Under the engine hood at the other end of the almost 13-foot-long Skoda is an Autopal brass radiator.

On a structural cross member at the top of the radiator is a small pulley around which is a wire. Following the wire down to the bottom of the radiator, we find it is attached to a window-shadelike affair that can be raised by pulling on the other end, which is at the driver’s fingertips inside the cockpit. In the cold winter this apparatus helps maintain the engine temperature.

Crowning the small engine are two chrome-plated air cleaners, each feeding a single carburetor. Attached to the firewall is a brake-fluid reservoir made of glass.

The manually operated convertible top is raised or lowered with a small amount of effort.
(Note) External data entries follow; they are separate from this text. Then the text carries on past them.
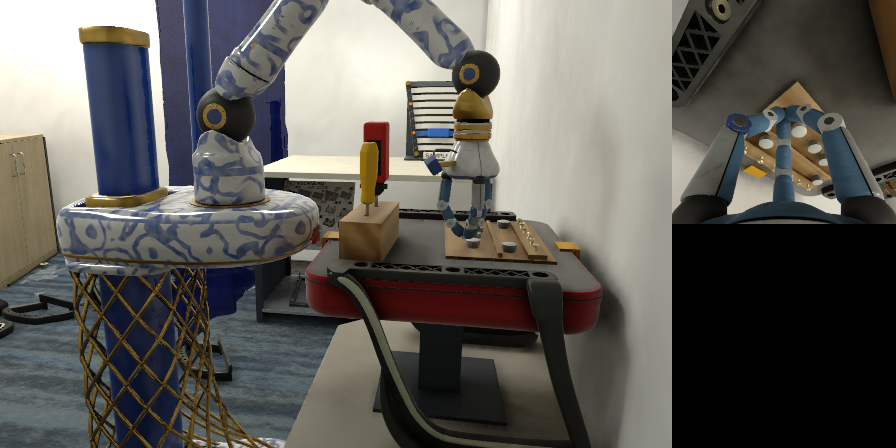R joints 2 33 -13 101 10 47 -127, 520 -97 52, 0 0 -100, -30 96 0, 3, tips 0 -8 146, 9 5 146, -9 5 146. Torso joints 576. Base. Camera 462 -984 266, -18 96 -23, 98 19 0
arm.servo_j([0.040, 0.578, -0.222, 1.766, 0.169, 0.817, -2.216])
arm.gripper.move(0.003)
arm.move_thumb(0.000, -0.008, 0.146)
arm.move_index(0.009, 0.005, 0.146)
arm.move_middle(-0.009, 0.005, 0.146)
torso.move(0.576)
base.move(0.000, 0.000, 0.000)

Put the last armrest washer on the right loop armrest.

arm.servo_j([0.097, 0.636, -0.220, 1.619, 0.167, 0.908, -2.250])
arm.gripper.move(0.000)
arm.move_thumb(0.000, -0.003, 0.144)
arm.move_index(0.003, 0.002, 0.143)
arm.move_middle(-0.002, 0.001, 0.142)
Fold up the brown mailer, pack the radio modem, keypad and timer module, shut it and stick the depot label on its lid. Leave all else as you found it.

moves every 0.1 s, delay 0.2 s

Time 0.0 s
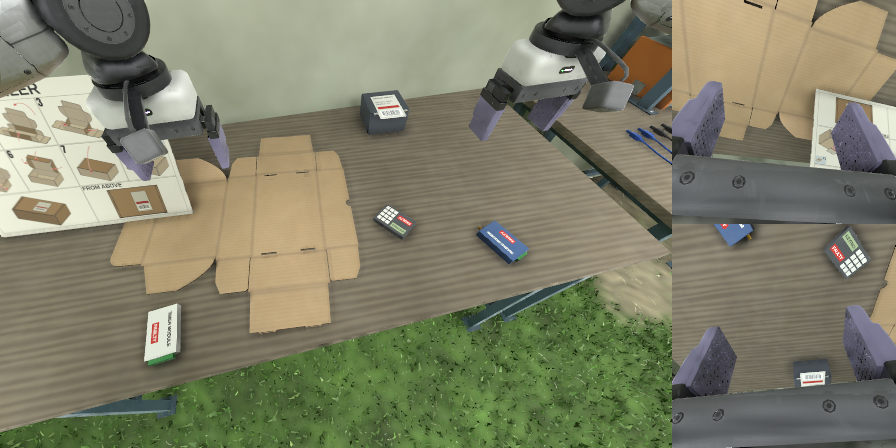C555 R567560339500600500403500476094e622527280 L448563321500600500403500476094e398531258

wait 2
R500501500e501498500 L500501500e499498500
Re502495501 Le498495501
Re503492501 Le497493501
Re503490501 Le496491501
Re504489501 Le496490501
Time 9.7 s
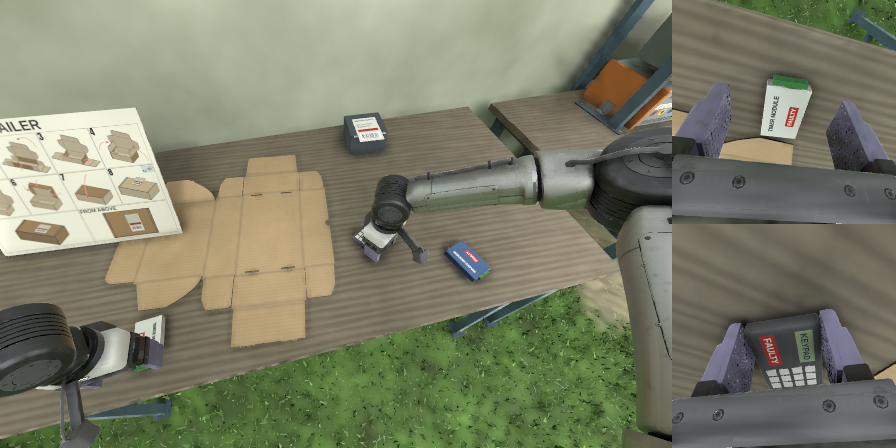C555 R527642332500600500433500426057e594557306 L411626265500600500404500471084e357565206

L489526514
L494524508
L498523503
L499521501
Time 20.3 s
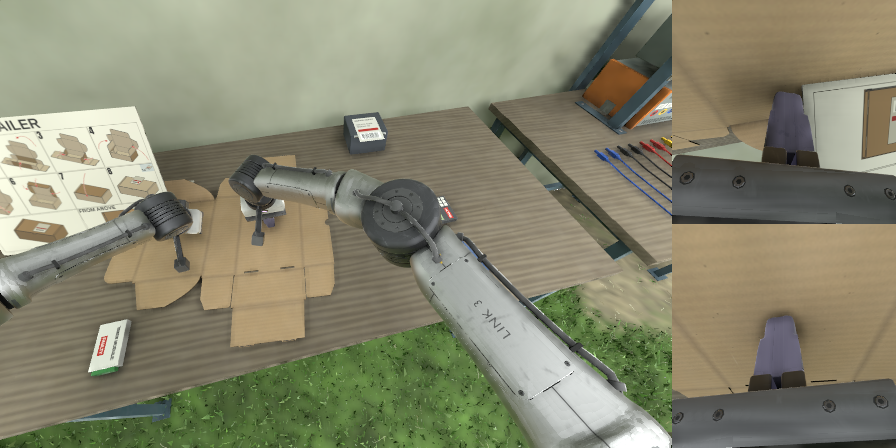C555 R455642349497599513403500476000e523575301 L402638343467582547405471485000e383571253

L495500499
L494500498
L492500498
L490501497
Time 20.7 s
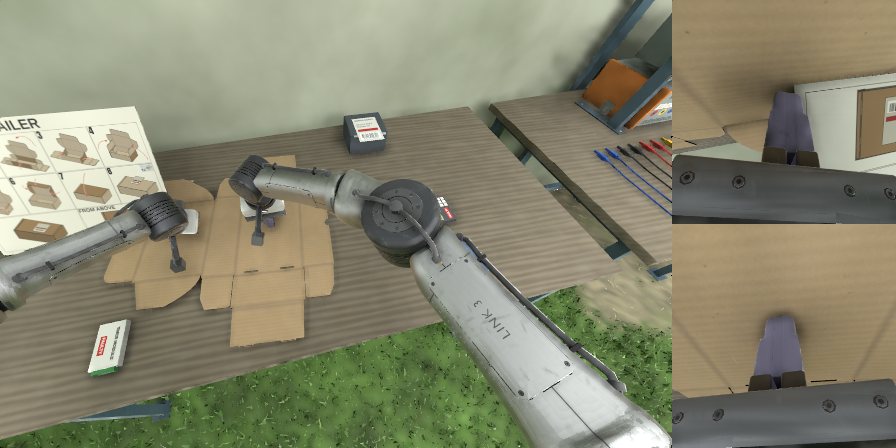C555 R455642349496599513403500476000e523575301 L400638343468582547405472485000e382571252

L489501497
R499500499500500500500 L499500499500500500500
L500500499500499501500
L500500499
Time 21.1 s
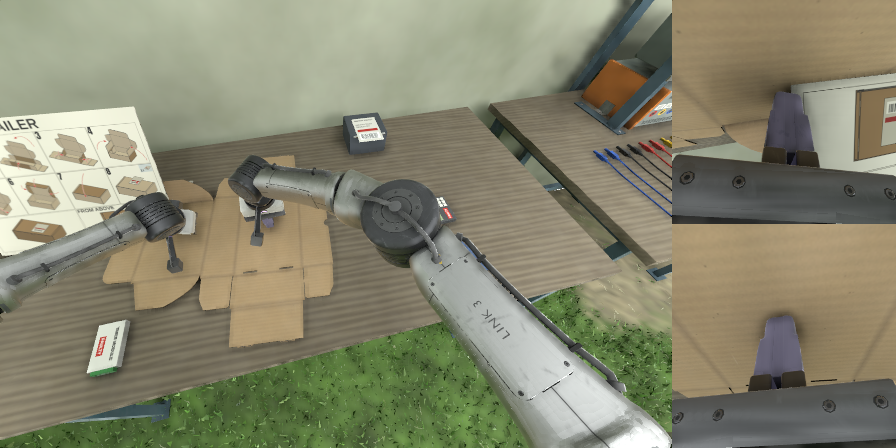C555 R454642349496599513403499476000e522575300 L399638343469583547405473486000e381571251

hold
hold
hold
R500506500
A black boot secured by 15 snaps covers the top when it is lowered.The 45-year-old Skoda features independent rear suspension which, Mr. Donley says, “makes it a great-riding car for its age.”

He left the country before the car was completed, but returned a year or so later. He says the finished car looked better than when it left the Kvasing factory in Mlada Boleslav in 1960.In the spring of 2001 the car was trucked to Amsterdam and then shipped to Baltimore. Mr. Donley rented a truck on which to transport his Skoda home to Bethesda. He wanted to check the steering and brakes before trusting it on the highway.

His only surprise was finding the starting operation a challenge. He now attributes that to inexperience.

On the occasional fair-weather day Mr. Donley, CIO of Acterna in Germantown, will drive his convertible to work.

“I love going out in that car,” he says. He is easy to identify. He’s the one in the red car with mudflaps labeled “SKODA.”